The media is in a whirl, frantically gushing out the latest news on house prices. Excitement is afoot as it tells us that the property bust is nigh. Frankly, I am so over the media making predictions and sporting them as facts. The only verified fact is that they get it wrong all the time!
So why should this time be any different? Who knows but we do live in interesting times with a cocktail of events taking shape. Let's start with the banks receiving a Royal flogging ( ... ah transperancy, don't you love it! ). As a result, these fine upstanding institutions are now cowering, tripping over themselves to 'do the right thing', over reacting to lending criteria and making its applicants jump wildly spinning hoops.
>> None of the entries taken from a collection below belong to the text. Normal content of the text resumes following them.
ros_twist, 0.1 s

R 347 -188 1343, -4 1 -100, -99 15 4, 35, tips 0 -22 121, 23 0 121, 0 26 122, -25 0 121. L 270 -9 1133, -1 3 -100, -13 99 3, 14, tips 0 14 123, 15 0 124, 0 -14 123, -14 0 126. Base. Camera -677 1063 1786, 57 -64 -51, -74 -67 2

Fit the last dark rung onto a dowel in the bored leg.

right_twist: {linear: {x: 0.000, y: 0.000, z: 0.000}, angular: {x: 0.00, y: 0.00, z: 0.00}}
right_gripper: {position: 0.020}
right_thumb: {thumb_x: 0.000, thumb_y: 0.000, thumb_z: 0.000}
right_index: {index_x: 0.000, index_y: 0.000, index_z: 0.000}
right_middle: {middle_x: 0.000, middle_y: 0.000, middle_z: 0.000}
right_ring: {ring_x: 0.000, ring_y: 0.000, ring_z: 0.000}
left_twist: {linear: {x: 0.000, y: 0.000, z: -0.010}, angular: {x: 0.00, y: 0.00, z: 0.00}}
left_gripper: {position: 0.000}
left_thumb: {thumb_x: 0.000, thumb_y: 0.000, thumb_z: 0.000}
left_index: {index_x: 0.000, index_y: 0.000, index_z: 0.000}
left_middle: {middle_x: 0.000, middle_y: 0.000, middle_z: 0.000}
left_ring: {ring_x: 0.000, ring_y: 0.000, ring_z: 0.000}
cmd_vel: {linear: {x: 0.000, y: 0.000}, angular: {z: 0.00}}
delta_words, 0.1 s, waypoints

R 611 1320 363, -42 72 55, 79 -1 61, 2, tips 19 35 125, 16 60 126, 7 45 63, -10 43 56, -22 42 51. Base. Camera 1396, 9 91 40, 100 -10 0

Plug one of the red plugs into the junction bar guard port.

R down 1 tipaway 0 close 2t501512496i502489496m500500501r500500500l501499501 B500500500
I mean...is it not a gross invasion of privacy to ask if you have a gym membership and how many lattes you buy a week when composing your financial statement of position? Next thing they'll be probing into is the quality of tampons you purchase and asking you to cut back on condoms! Methinks a certain kind of insanity is seeping into the system that will poison and darken our already precarious economy.
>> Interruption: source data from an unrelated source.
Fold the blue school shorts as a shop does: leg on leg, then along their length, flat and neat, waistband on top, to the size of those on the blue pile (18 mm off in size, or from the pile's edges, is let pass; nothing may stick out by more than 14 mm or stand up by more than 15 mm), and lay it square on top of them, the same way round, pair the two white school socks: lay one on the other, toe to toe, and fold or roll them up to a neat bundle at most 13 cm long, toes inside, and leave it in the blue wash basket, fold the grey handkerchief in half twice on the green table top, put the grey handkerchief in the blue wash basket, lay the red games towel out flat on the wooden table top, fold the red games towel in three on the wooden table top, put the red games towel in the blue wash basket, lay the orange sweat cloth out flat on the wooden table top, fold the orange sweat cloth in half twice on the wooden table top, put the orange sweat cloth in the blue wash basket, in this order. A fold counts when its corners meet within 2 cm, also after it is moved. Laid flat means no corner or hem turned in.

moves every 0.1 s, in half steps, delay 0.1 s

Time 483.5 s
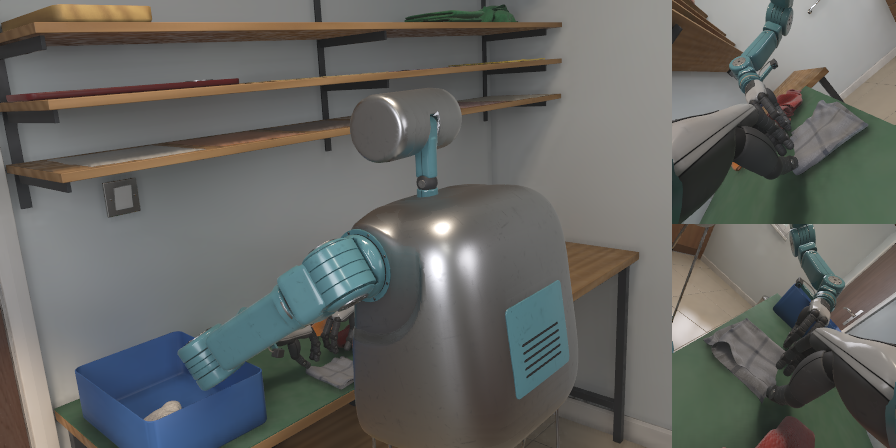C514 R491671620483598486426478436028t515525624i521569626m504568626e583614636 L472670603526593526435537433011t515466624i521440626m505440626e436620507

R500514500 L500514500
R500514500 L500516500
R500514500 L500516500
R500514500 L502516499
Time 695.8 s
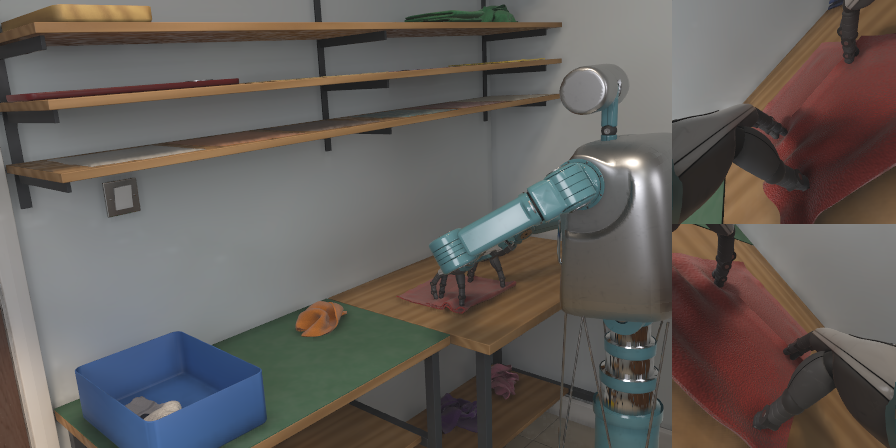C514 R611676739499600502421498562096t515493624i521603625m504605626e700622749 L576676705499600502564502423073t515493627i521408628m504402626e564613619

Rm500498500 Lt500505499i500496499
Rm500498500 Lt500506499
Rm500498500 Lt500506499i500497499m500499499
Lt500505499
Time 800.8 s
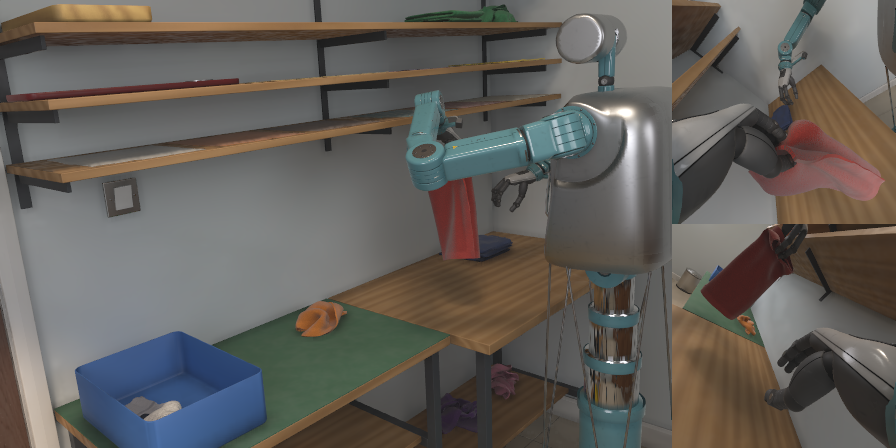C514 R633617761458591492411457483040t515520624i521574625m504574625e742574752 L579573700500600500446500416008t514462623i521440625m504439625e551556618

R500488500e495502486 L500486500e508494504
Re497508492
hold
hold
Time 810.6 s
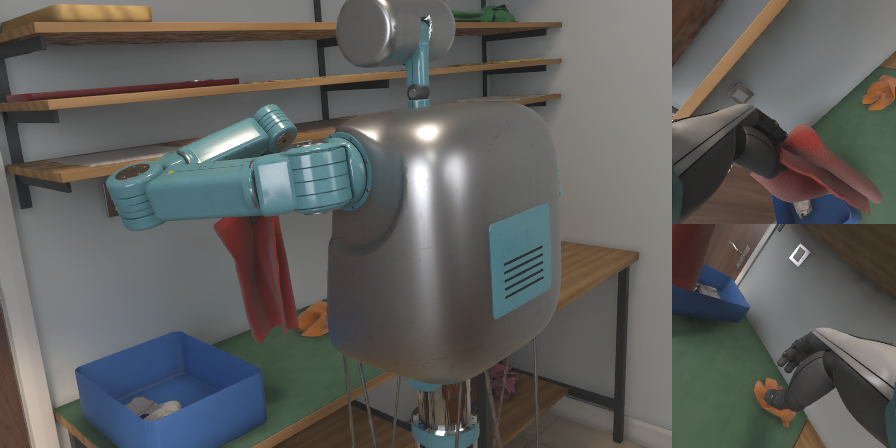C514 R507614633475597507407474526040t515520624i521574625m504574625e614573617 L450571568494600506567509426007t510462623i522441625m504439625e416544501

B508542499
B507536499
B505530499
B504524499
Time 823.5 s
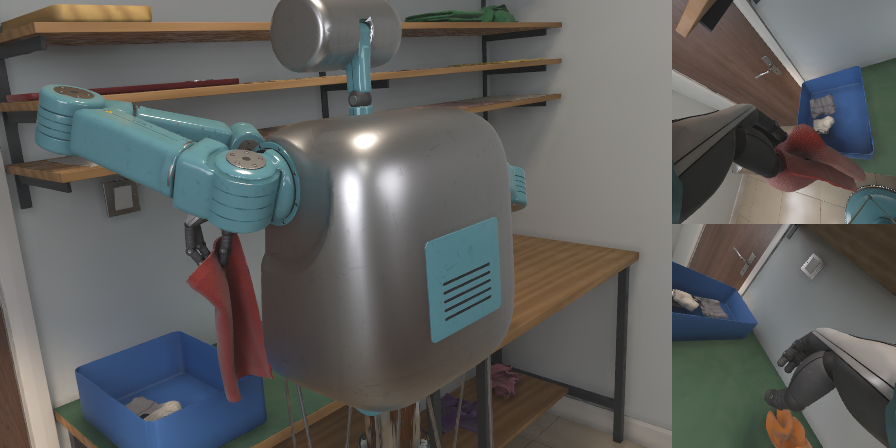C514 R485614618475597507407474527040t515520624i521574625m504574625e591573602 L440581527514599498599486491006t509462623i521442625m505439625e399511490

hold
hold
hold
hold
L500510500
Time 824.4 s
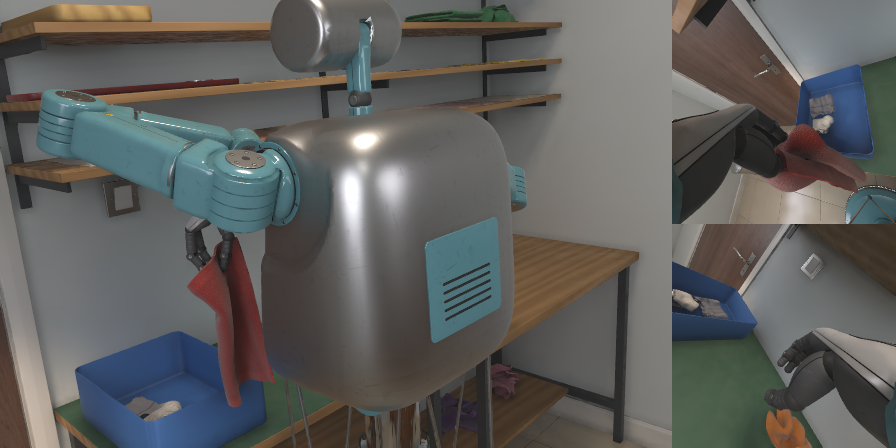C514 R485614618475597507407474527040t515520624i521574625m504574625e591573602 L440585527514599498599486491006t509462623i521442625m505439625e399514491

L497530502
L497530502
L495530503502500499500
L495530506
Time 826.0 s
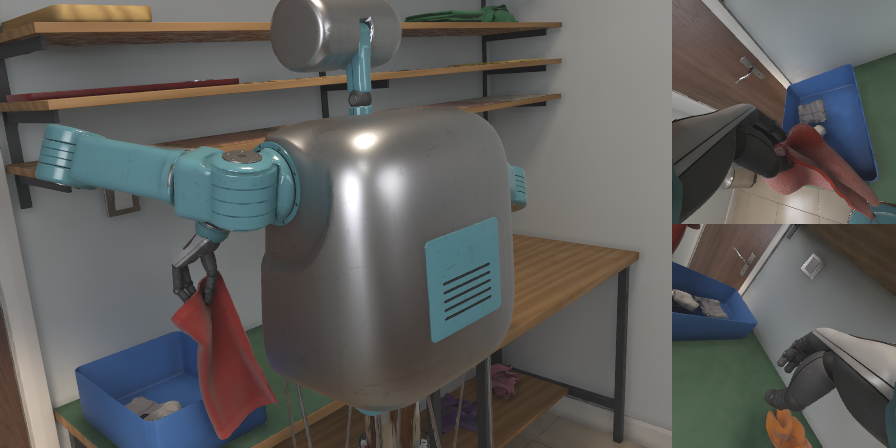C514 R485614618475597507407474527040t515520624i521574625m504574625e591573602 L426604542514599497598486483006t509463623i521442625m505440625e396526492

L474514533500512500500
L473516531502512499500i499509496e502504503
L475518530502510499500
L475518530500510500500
Why not apply common sense? Is a gym membership going to be a deal breaker? The banks are proving to have no intenstinal fortitude. They thought they were the untouchables but the rude shock has sent reverberations way down the line to the ordinary house buyer hoping to find some stability on shifting sands.
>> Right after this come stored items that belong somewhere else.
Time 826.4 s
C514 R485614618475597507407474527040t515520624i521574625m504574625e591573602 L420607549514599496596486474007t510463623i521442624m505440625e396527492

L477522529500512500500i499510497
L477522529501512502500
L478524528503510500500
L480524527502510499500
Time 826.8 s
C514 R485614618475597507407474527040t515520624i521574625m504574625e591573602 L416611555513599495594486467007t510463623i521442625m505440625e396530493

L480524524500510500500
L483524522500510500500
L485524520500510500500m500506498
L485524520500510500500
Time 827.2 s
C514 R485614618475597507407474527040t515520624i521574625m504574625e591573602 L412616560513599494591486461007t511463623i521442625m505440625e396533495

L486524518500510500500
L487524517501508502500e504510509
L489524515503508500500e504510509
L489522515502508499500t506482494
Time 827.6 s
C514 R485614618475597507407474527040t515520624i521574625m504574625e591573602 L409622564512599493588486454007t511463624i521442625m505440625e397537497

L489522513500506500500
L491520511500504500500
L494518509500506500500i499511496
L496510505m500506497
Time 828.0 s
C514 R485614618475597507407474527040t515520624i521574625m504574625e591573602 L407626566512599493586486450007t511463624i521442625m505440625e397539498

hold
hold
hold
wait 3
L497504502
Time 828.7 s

Another factor in this cocktail of events is the slowing down of foreign borrowers and the impact that this is having on our housing...'hooray' I hear first home buyers shout. The media has wrapped all these elements up with one big bow to blatantly state that house prices across the nation are going south and rapidly. So for the first quarter in six years prices are dropping. Is this cause for alarm? Is this a shift of cataclismic proprotions? I think not. Let's have a look at the changes around our fine nation. As shown on the chart, the greatest drop is in Sydney -1.2% and some states have increased. To a first home buyer, this is hardly going to make a difference. Finance is much harder to come by and prices are still high. My question is, why is the media hyperventatling? It would do well to report on the facts instead of attempting to wield influence over a market that has endured too much speculation at the expense of ordinary Australians who aspire to home ownership. Let's not get carried away with headlines like:
Analysis House price debate goes from if they'll fall to by how much By business reporter Michael Janda
This sort of provocative language will only serve to perpetuate a pastiche of speculation, fear and reactive behaviour on all sides. In the end, if they succeed in convincing the market that it is in freefall the ones who will truly benefit are those waiting on the sidelines, particularly the investors, waiting to bounce...and the cycle begins again.